Hand-over-mouth is something people learn, just as with smiling or spitting or etc., through having been socialized to ‘know’. You can instinctively settle upon certain words (or certain gestures, as with ASL) and instinctively arrange them and conjugate them so they ‘sound right’ to you, and so they modify each other in a way that captures the thought or information you want someone else to understand or know or etc. You ‘know’, after you’ve been socialized enough to see things from a certain cultural perspective (i.e., so that you have certain beliefs, values, norms and knowledge, so that you behave in a certain way when in a given circumstance {propping a door open after you’ve passed through, so that friends, or even strangers in most cases, won’t have to open the door for themselves, e.g.}, and so that, instinctively, you propagate tying your tie in a certain way, or preparing and baking some holiday dish in a certain way, or propagate some other example of what sociologists call ‘cultural artifacts’.), that if you put this-or-that bunch of words together in this-or-that particular pattern, then this type of person, or that particular Joe Schmo, will, for example, decode the audible and visual cues you’ve strung together for the occasion and be left with “so-and-so understands the object he and I are discussing as being like ‘X’ or a kind of ‘Y’, and is incredulous about the properties that characteristic ‘T’ of the object he and I are jawing about appears to have on account of experiences he has had that indicate to him that the properties characteristic ‘T’ seems to have are deleterious enough to each other that characteristic ‘T’ isn’t what we thought it was.”
posted by Yeomans at 12:07 AM on April 10, 2006


My comments are just from observation -- former in-laws (both deaf) used to throw their hands up (like "no, no" or "hold on") and then start again but also, like Miko said, with the total communication thing, their eyebrows and mouths would scrunch up and my ex-mom-in-law would sometimes add a "wooooooo". But that was when they were talking with me (me hearing) and I can't say I ever remember seeing anything when they were just talking with other deaf people.

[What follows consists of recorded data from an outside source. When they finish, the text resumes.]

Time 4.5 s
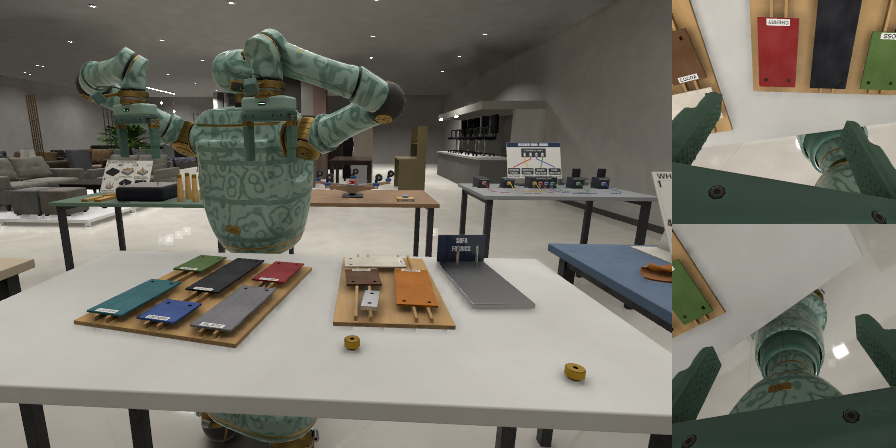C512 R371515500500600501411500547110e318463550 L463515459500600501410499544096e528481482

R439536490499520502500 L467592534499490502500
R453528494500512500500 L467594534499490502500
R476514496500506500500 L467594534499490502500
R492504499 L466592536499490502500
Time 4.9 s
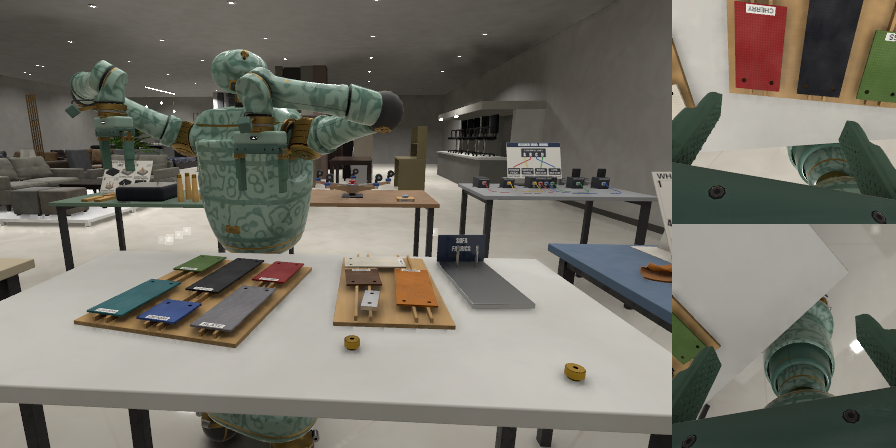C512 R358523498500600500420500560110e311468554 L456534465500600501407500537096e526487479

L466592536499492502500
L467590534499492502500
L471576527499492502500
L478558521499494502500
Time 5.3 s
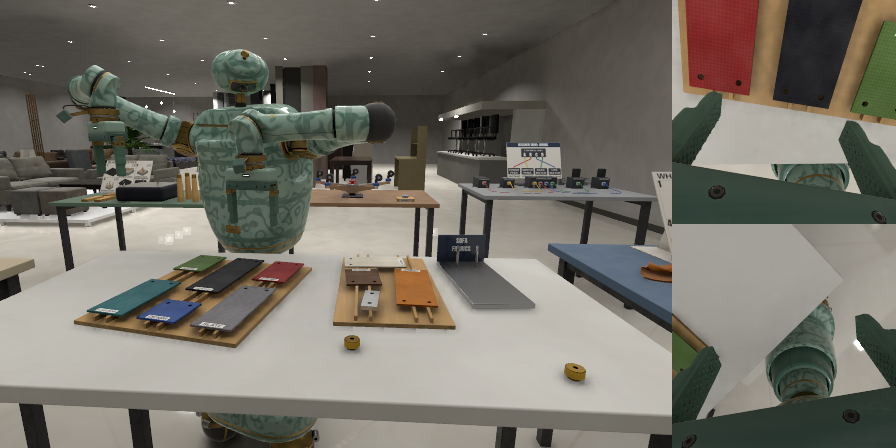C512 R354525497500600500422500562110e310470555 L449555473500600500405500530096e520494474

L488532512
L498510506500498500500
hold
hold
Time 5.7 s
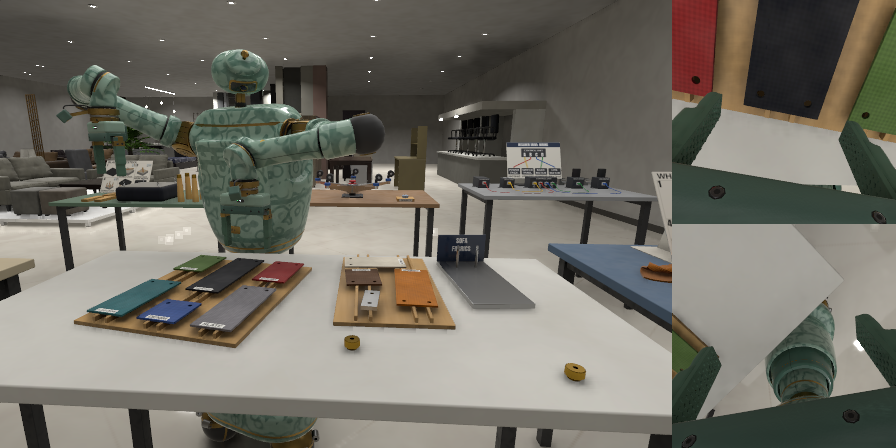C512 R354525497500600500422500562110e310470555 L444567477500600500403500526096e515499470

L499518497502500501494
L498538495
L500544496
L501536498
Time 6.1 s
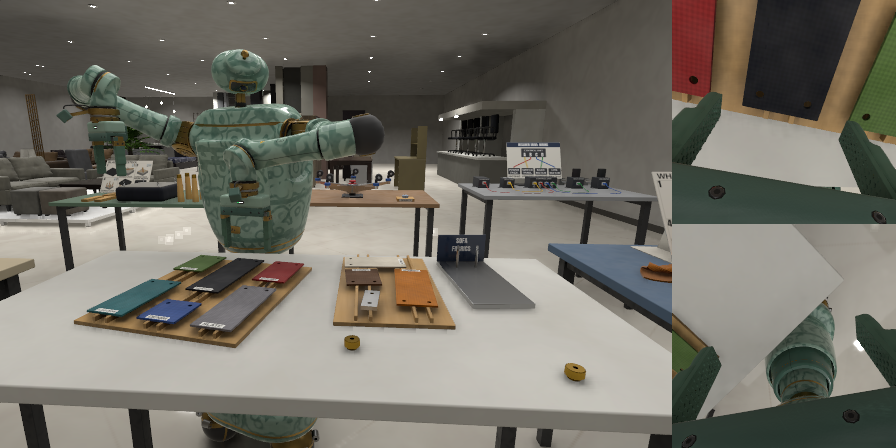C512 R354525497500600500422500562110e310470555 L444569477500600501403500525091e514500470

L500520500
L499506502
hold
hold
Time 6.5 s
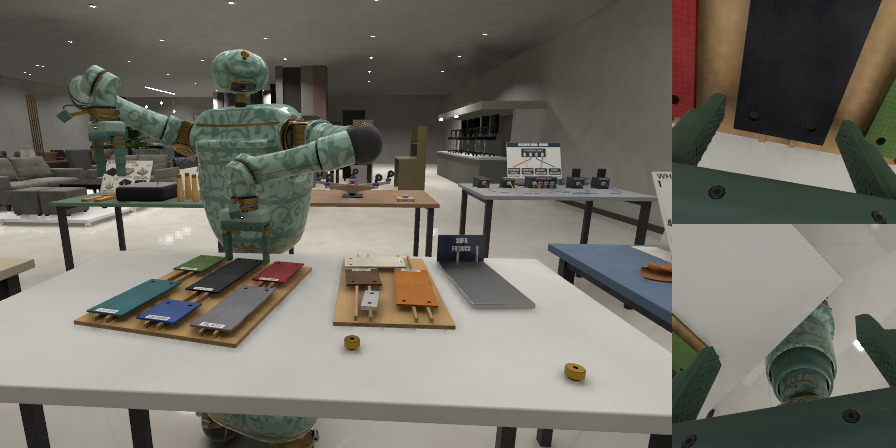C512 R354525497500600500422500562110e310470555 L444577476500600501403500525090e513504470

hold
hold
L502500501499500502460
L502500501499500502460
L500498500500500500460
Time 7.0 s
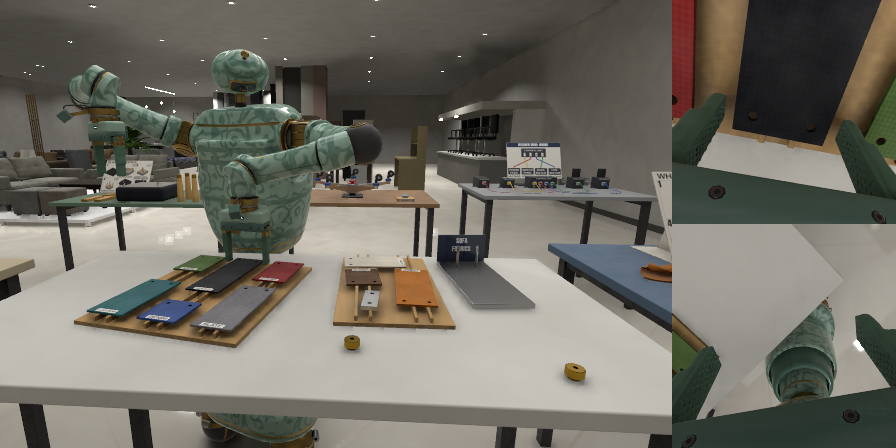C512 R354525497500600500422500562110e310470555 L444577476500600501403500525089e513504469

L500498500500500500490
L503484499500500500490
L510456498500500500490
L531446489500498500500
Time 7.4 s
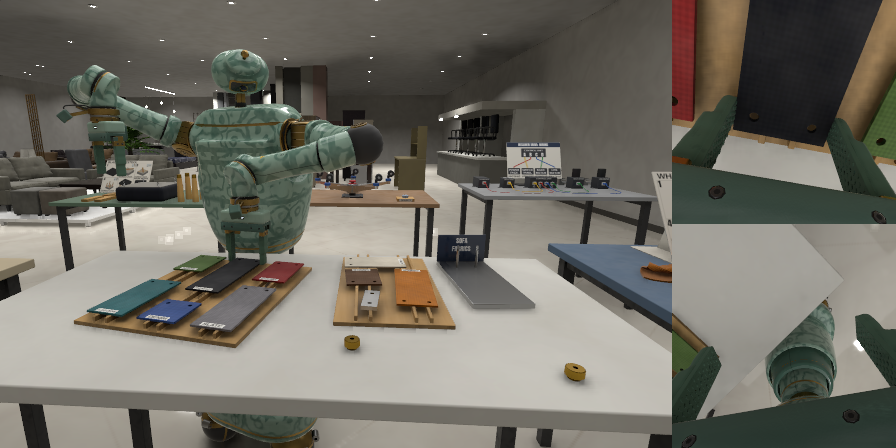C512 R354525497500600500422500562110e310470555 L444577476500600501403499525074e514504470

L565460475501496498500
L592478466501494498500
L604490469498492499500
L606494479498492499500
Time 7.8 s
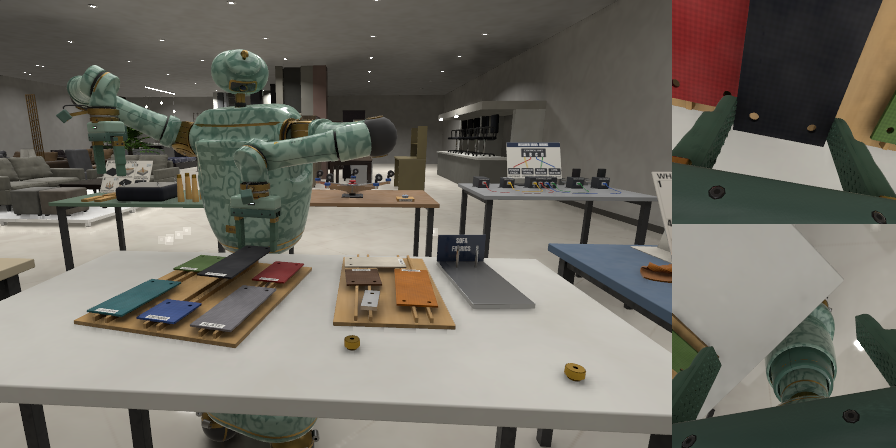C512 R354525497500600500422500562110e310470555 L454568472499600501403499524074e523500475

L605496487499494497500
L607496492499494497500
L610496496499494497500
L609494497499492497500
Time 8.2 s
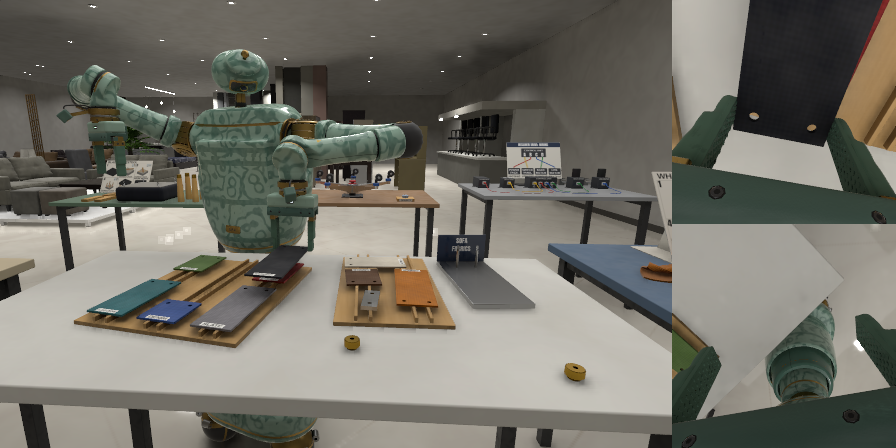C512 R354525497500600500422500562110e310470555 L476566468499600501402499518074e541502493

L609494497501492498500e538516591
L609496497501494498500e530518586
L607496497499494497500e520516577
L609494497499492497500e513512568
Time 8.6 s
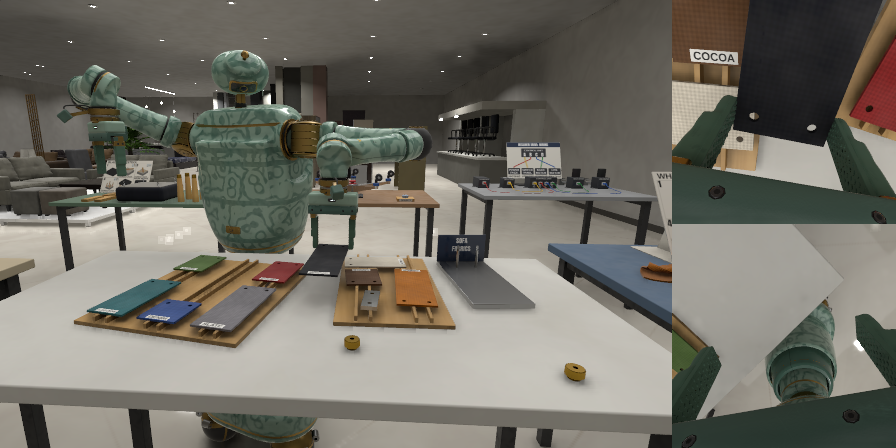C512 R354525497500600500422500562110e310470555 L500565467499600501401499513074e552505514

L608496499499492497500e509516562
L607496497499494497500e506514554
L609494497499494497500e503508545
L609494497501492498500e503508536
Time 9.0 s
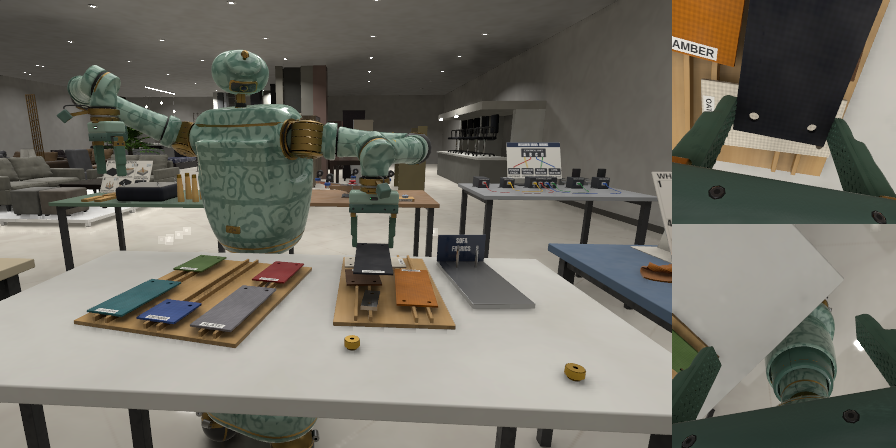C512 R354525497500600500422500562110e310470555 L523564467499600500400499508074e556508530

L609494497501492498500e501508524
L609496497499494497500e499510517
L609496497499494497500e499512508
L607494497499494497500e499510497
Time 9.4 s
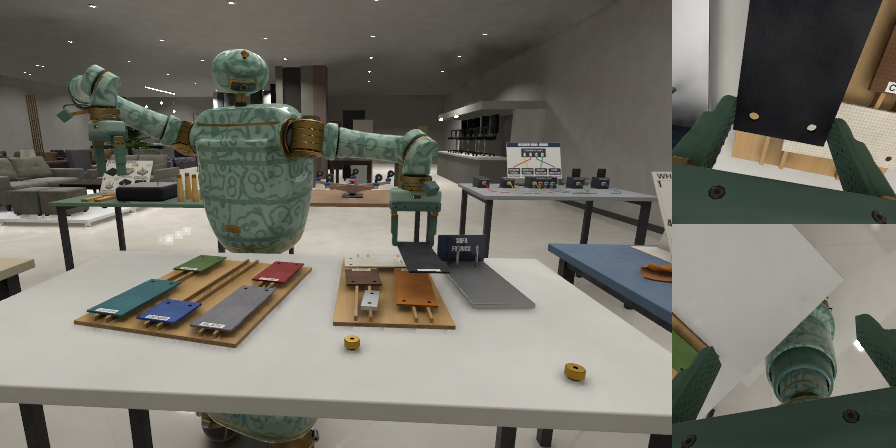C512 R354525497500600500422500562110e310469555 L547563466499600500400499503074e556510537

There's the whole staring at their hands thing when trying to fingerspell a particularly lengthy English word and slowing it down to get it right. This doesn't help you out at all, I fear. I will say this fascinating thing my ex-husband noticed -- we both used to drive a bus at a school for the deaf and this kid, a preschooler, was always talking to him. His signing wasn't completely comprehensible yet, the way hearing preschoolers aren't completely comprehensible, but, like the way hearing kids babble (keep talking whether it makes sense to us or not, they're saying something), he kept his hands moving, his face making expressions, his voice making noises -- a signed version of babbling.
posted by frances1972 at 10:49 AM on April 10, 2006


Response by poster: I would really like to mark everyone's answer as 'best' since each one of you helped me quite a bit but I'm not sure you can do that on AskMe. So I'll just let you all know personally that I appreciate all of your answers.